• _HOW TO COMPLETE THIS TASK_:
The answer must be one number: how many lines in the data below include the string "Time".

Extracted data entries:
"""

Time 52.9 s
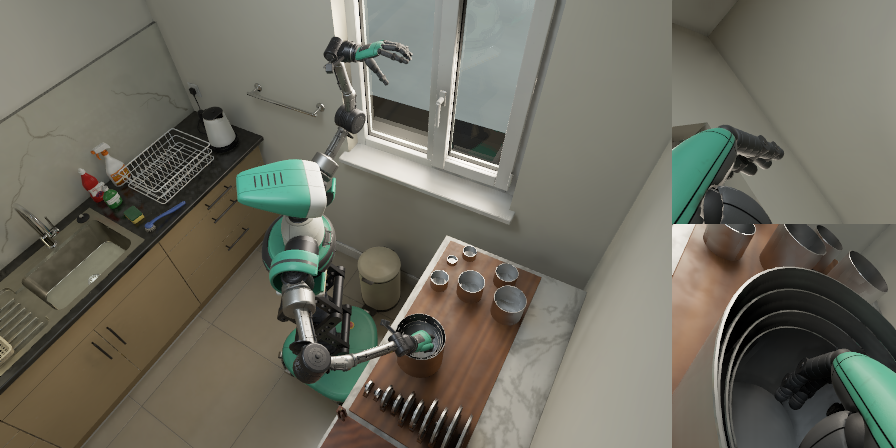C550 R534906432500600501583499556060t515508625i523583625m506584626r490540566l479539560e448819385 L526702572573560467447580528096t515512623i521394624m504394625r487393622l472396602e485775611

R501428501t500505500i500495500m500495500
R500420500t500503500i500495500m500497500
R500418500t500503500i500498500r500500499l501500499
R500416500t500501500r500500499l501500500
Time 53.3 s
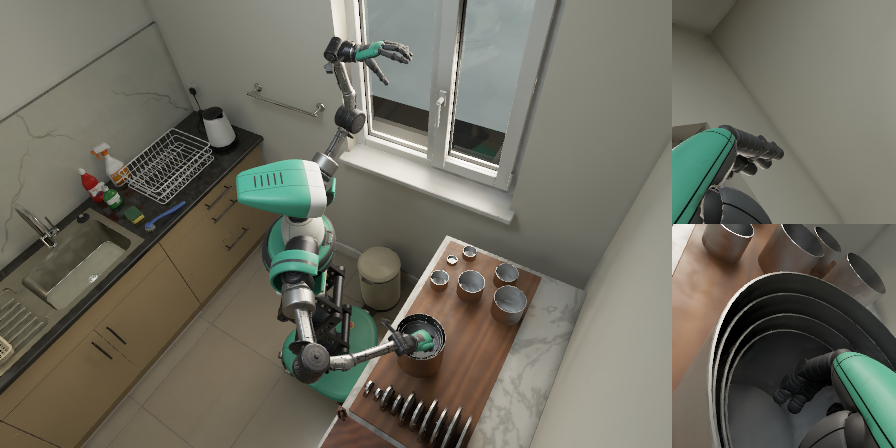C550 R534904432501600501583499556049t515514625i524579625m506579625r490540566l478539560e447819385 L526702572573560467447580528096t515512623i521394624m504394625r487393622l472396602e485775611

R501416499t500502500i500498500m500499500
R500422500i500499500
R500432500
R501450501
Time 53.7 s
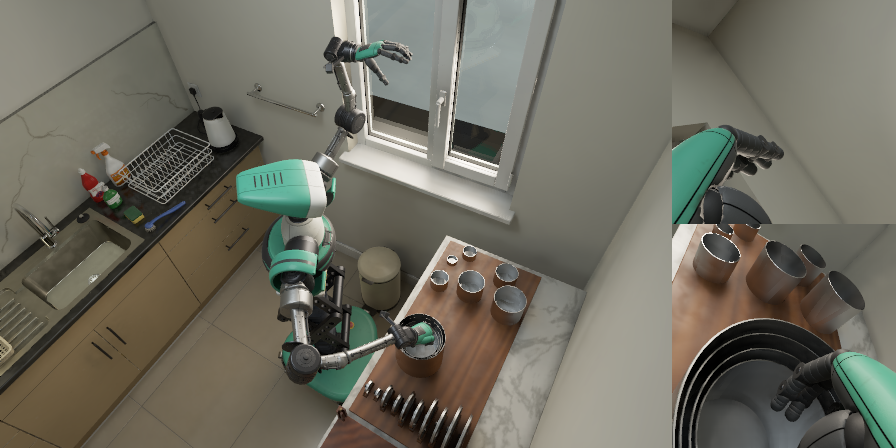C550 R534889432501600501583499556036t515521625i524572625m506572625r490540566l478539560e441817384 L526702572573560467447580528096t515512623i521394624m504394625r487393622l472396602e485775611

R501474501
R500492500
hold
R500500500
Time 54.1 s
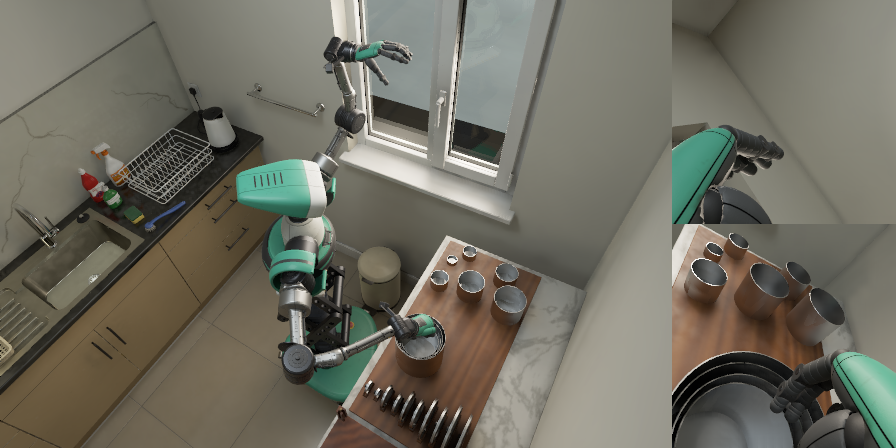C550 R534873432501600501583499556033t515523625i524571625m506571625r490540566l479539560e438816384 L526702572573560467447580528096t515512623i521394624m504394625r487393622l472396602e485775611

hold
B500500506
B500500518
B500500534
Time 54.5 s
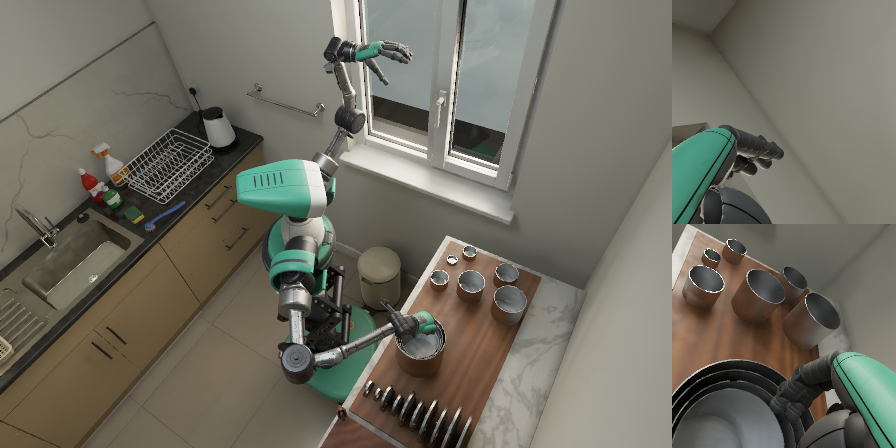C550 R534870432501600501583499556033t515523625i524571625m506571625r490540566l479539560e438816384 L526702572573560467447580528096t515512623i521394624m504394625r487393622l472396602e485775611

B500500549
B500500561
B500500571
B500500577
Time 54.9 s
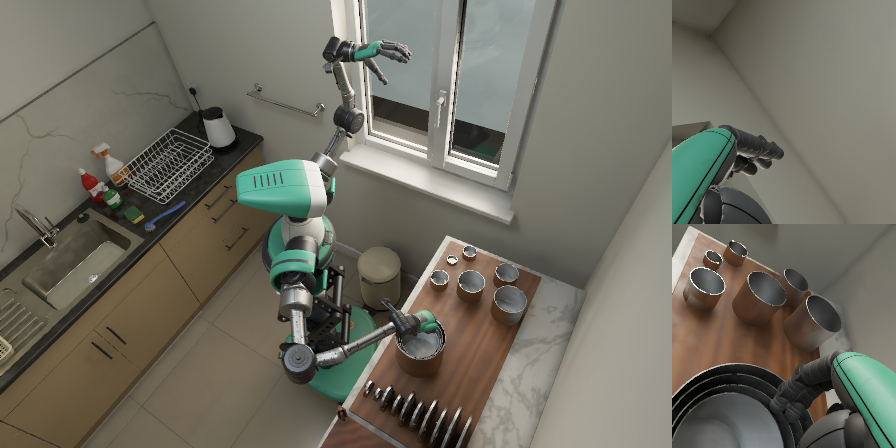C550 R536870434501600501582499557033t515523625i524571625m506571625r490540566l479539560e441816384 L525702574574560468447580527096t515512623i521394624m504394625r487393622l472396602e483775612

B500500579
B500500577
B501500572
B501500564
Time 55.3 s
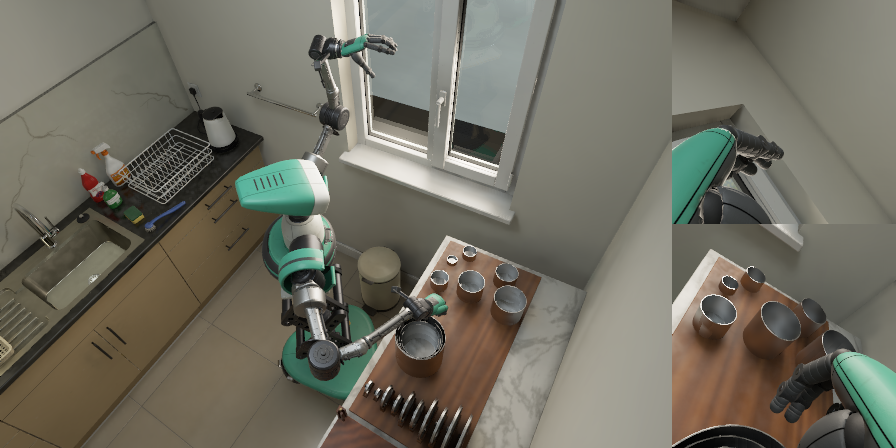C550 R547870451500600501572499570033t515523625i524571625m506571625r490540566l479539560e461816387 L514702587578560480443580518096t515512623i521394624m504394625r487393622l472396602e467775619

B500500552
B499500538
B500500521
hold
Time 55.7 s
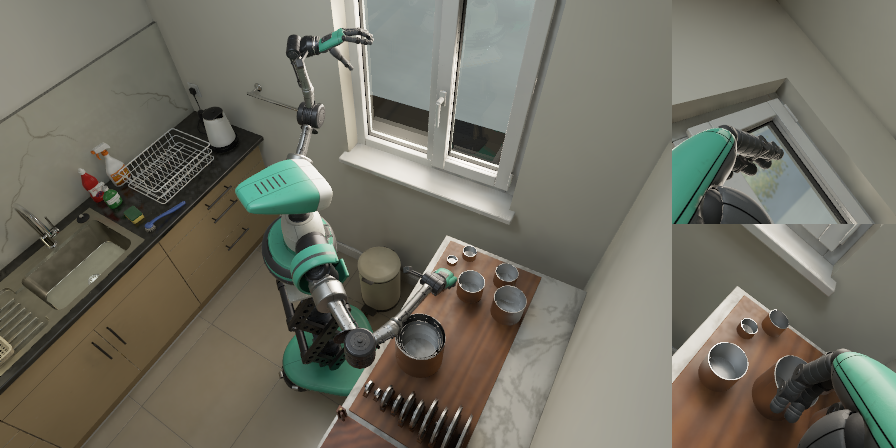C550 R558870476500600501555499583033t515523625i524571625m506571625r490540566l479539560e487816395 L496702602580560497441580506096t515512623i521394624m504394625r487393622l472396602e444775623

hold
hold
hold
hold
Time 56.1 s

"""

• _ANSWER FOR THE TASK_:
9